Pre-stack AVA Inversion by Using Propagator Matrix Forward Modeling

Most existing amplitude variation with angle (AVA) inversions are based on the exact Zoeppritz equation or its approximations. These modeling methods, which are ray-tracing-based and describe P-wave primary reflections only, lead to exacting requirements for pre-processing of the input data. Current processing is inadequate to satisfy these demands, especially for removing the effects of transmission losses, P-wave multiples and various converted-wave modes. By using input data with processing errors, inversion results of primary-only methods are predictably not accurate enough. The propagator matrix (PM), like the reflectivity method, uses an analytical solution to the wave equation and considers full-wave propagation effects in horizontal or nearly horizontal multilayered earth models. The numerical examples verify that a PM can effectively estimate transmission losses, multi-reflections and the comprehensive responses of thin interbedded layers, and also has higher reflection sensitivities to P-wave and S-wave velocity and density, as compared with ray-tracing-based AVA modelling.

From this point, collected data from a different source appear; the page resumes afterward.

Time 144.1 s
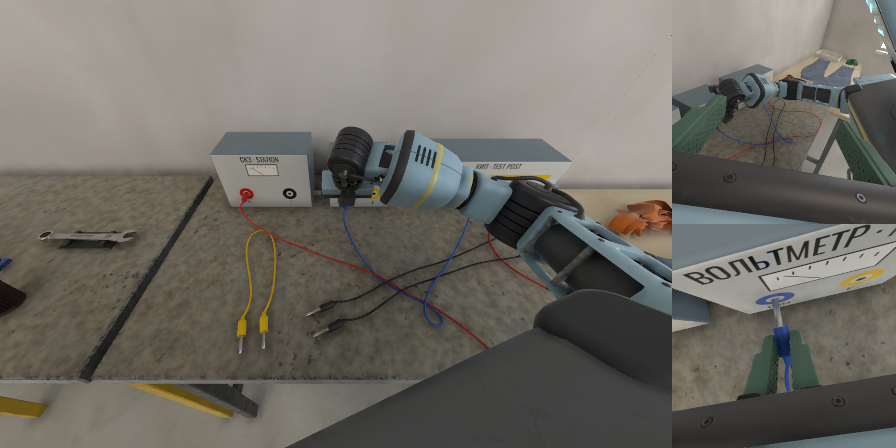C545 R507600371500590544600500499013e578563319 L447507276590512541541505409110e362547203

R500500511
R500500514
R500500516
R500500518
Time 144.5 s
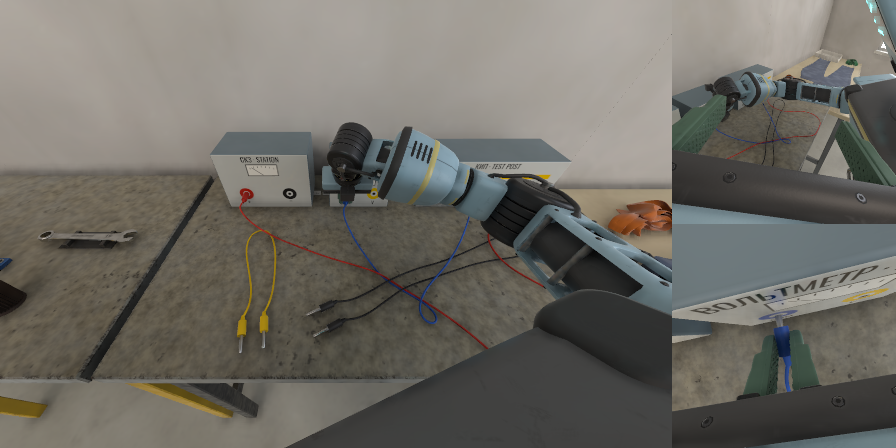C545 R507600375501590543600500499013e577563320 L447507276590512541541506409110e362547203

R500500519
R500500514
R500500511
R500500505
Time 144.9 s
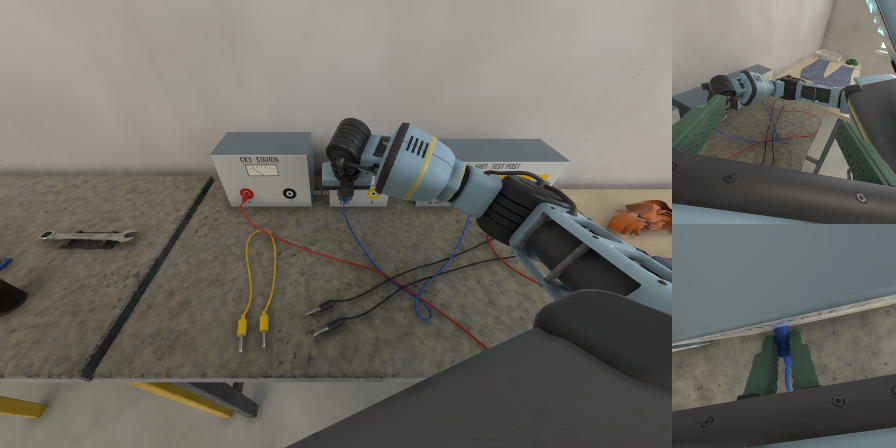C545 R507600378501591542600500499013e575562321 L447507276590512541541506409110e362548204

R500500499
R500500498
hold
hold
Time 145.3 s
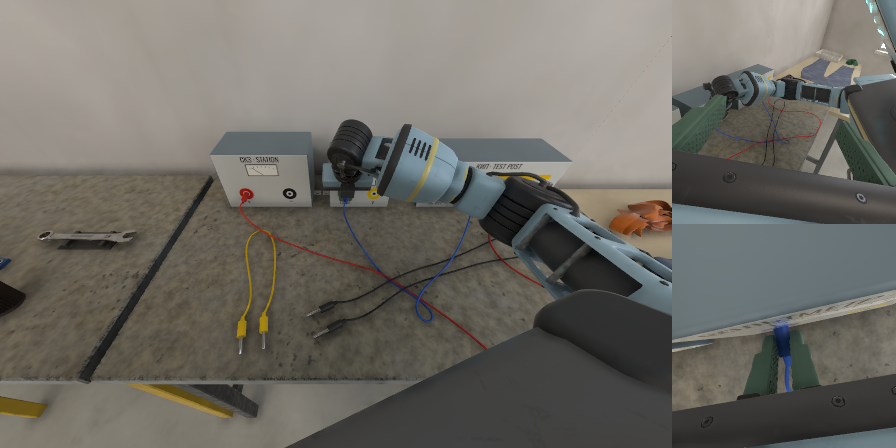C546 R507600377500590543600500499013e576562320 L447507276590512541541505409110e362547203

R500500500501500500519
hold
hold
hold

A pre-stack AVA three-parameter inversion by using a PM as the forward engine is proposed. Following a Bayesian approach, the inversion is stabilized by including the correlation of P-wave velocity, S-wave velocity and density. For inversion accuracy, the limited-memory Broyden–Fletcher–Goldfarb–Shanno (L-BFGS) optimization method is used to solve the augmented function, and the generalized cross-validation (GCV) criterion (Huang et al. in J Geophys Eng 14(1):100–112, 2017) is introduced to adaptively acquire the regularization parameter. Theoretical model inversion analysis shows that the proposed inversion can make use of transmission losses, P-wave multiples and converted wave modes, which not only cost-effectively simplifies the pre-processing, but also generates reasonable inverted results for multilayered conditions. The proposed inversion is then applied to a set of real data, and a comparison with Zoeppritz equation-based inversion demonstrates that PM inversion is clearly superior to Zoeppritz equation-based inversion in terms of stability and accuracy.